Uma semana após a explosão que abalou o bairro do Jaguaré, na Zona Oeste de São Paulo, as famílias afetadas ainda aguardam definições sobre como reconstruir suas vidas. O incidente, que ocorreu no dia 11, resultou na morte de duas pessoas e deixou outras duas feridas, além de afetar cerca de 150 imóveis. O Ministério Público (MP) esteve presente na comunidade no dia 18, coletando depoimentos que ajudarão a determinar as medidas urgentes de atendimento às vítimas.
Impacto da explosão e medidas de emergência
Após a explosão, que causou a interdição de 27 casas, o governo e o judiciário responsabilizaram as concessionárias Sabesp e Comgas pelo desastre. Uma reunião na sede do MP reuniu representantes do governo e das empresas para discutir o impacto do evento, que afetou 744 pessoas, das quais 293 receberam auxílio emergencial.
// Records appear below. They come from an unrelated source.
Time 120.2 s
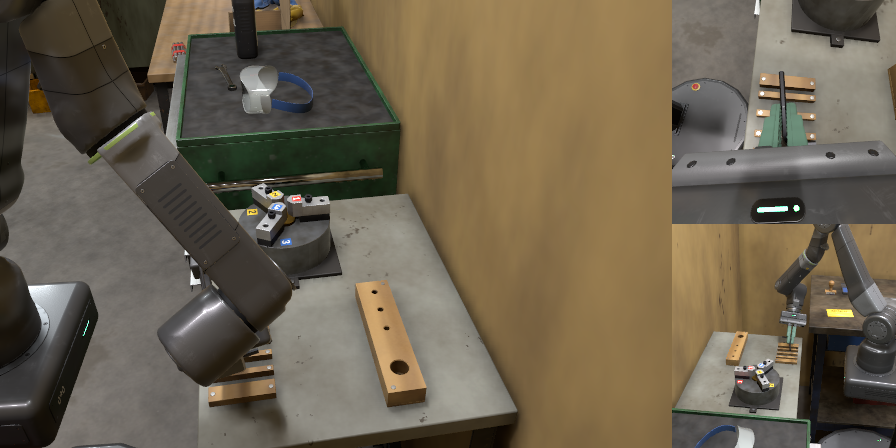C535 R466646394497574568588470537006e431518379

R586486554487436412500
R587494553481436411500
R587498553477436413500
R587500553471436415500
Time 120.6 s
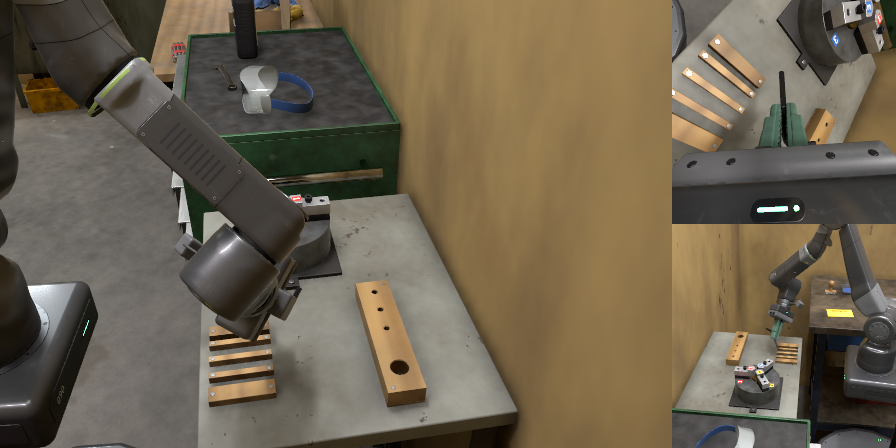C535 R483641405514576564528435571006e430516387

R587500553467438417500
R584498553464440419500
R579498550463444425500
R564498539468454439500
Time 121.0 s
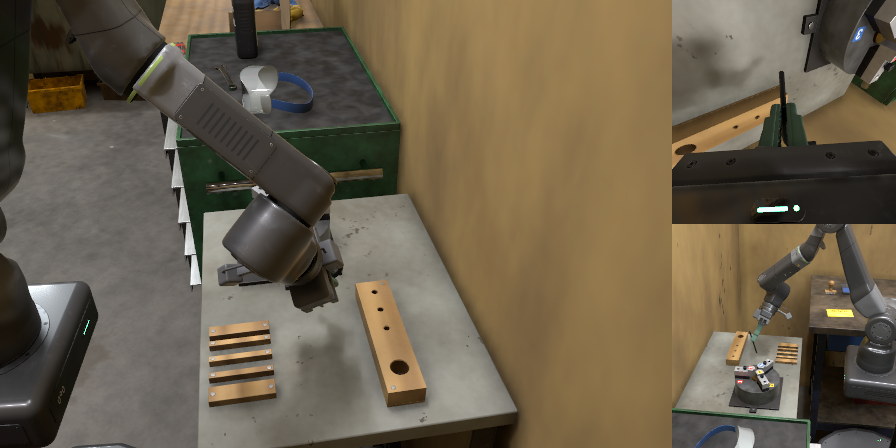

O MP ressaltou a importância de garantir o retorno das crianças abrigadas em hotéis para a escola.
Reconstrução e apoio às famílias
O governo estadual informou que 293 imóveis foram vistoriados e que reformas já começaram em 123 deles, os quais sofreram danos leves. Essas reformas estão sendo custeadas pelas concessionárias responsáveis. A Defesa Civil e as empresas envolvidas tinham a expectativa de finalizar a lista de imóveis interditados, mas essa informação ainda não foi confirmada.
Desafios enfrentados pelas vítimas
Enquanto as famílias aguardam uma definição clara sobre o futuro, o sentimento de incerteza persiste. A falta de um cronograma para a normalização da vida dos afetados gera preocupação. As autoridades continuam a trabalhar para garantir que as necessidades imediatas das vítimas sejam atendidas, mas a recuperação completa ainda parece distante.
Próximos passos e responsabilidades
O MP, juntamente com as concessionárias, está focado em garantir que as vítimas recebam o suporte necessário para a reconstrução de suas vidas. A prioridade é restabelecer a rotina das crianças e assegurar que as famílias tenham acesso a moradias seguras e adequadas.
A situação no Jaguaré serve como um lembrete da importância da responsabilidade das empresas de serviços públicos e da necessidade de um planejamento urbano eficaz para evitar tragédias semelhantes no futuro.